Weer op weg naar huis met de trein. En elke dag staat hij daar bij de ingang, of uitgang zoals je wilt, van het station. Dagelijks groet hij de mensen die hun trein moeten halen, in de hoop dat hij een groet terug krijgt. En natuurlijk een kleine bijdrage. Velen lopen hem voorbij en groeten niet eens. 

Ik zie hem bijna dagelijks, hij groet me dan ook bijna dagelijks. En dagelijks wordt de sociale druk voor mij groter. Hij lijkt elke dag vriendelijker te worden. Hij spreekt me altijd beleefd aan en nooit opdringerig. Hij is gewoon vriendelijk en dat is zijn sterke kant.

Ik heb me voorgenomen om geen geld te geven. Dat is niet helpen. Ja, van de wal in de sloot.
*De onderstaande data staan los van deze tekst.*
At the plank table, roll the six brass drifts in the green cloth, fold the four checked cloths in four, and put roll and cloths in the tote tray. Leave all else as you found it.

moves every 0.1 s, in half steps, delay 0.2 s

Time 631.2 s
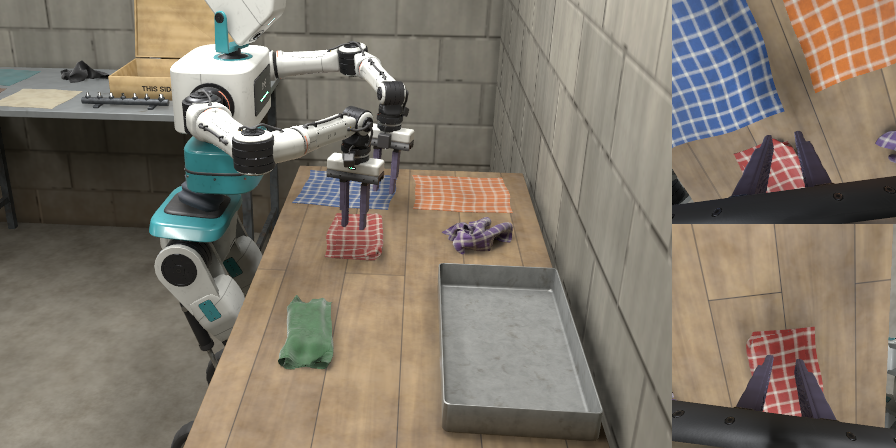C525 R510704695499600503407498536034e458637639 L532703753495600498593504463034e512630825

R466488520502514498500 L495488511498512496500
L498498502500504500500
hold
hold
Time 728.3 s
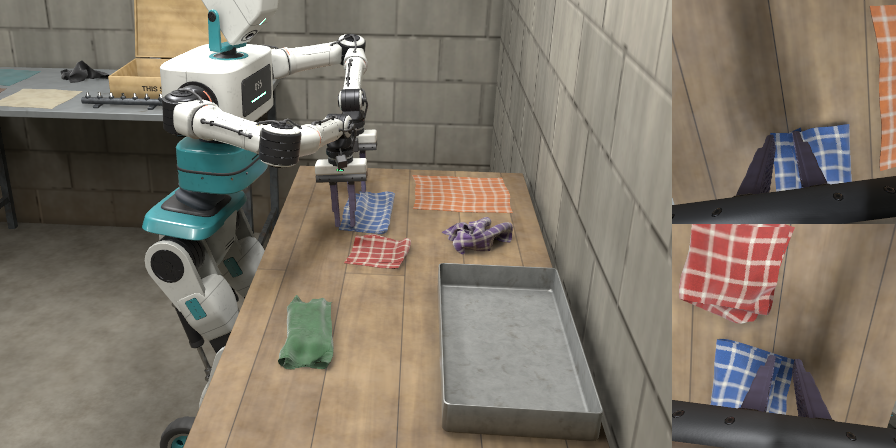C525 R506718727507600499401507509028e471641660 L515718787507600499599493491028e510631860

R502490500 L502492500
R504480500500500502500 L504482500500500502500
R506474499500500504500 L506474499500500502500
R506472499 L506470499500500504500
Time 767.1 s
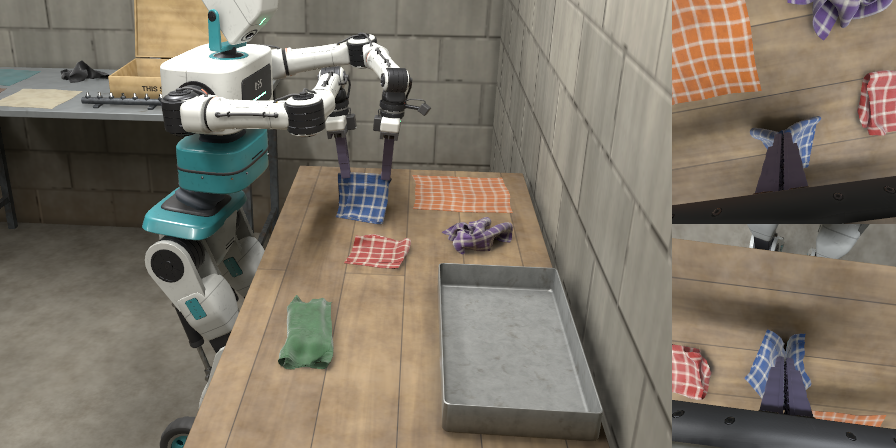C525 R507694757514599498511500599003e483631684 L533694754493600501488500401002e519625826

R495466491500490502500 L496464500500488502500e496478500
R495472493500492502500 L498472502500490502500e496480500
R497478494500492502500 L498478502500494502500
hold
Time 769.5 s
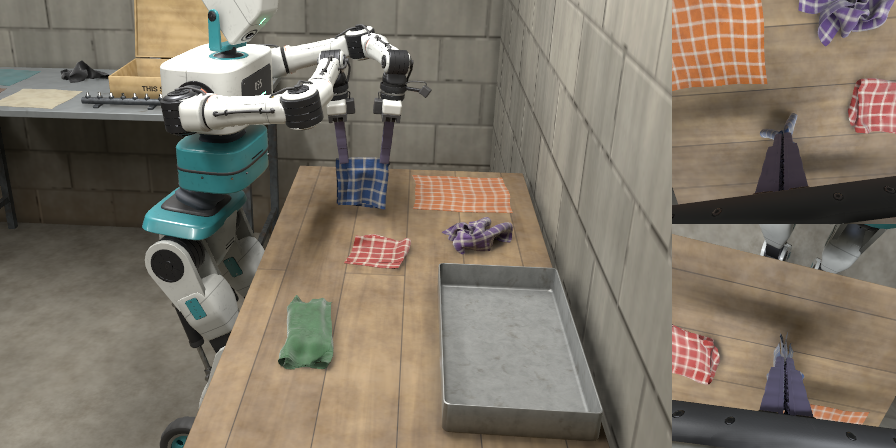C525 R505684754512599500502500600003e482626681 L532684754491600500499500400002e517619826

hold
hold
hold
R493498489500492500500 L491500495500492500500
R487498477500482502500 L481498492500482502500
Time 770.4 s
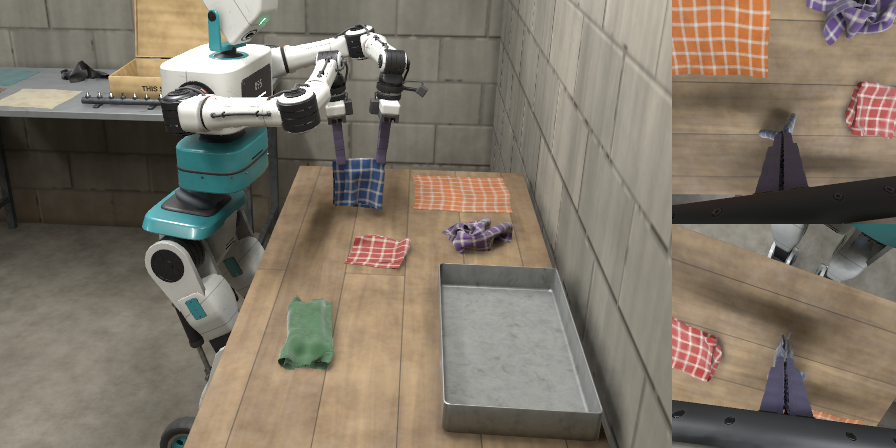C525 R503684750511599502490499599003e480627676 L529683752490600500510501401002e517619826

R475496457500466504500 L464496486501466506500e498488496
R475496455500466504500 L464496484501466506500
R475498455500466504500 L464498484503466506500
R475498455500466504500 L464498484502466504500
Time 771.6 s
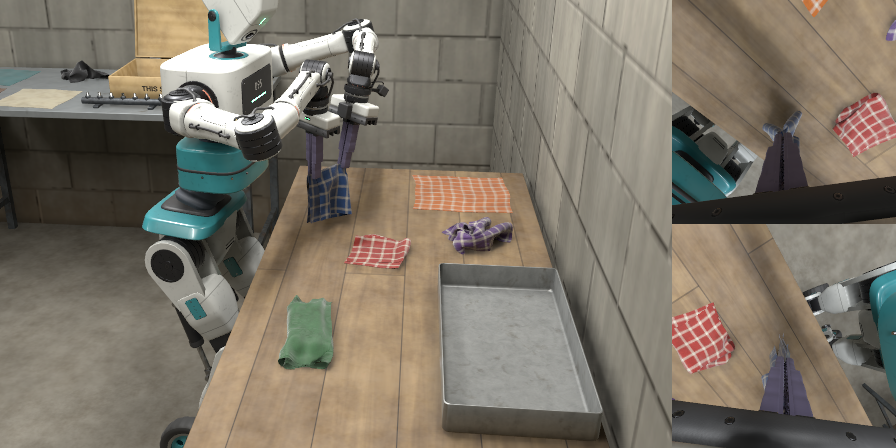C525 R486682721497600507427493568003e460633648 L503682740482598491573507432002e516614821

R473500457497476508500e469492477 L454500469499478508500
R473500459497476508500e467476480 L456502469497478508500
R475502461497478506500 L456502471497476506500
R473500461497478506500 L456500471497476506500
Nu ben ik niet mijn broeders hoeder, maar ik wil ook dat hij geen rotzooi koopt. Het is natuurlijk een groot vooroordeel wat ik hiermee heb. Alsof iedere persoon die op deze manier in zijn dagelijkse onderhoud moet voorzien, rotzooi koopt van het geld dat hij ophaalt.

Maar ik heb toch besloten om hem in natura voor zijn vriendelijke groet te betalen. Ook vandaag groet hij me weer beleefd en ik ben ook weer vriendelijk naar hem. Maar in plaats van direct naar perron vijf te lopen, neem ik even de afslag naar de Hema op het station. Ik kijk naar alle lekkere broodjes en schat in dat deze heer vandaag wel eens zin zou kunnen hebben in een kleine baguette met gerookte kipfilet.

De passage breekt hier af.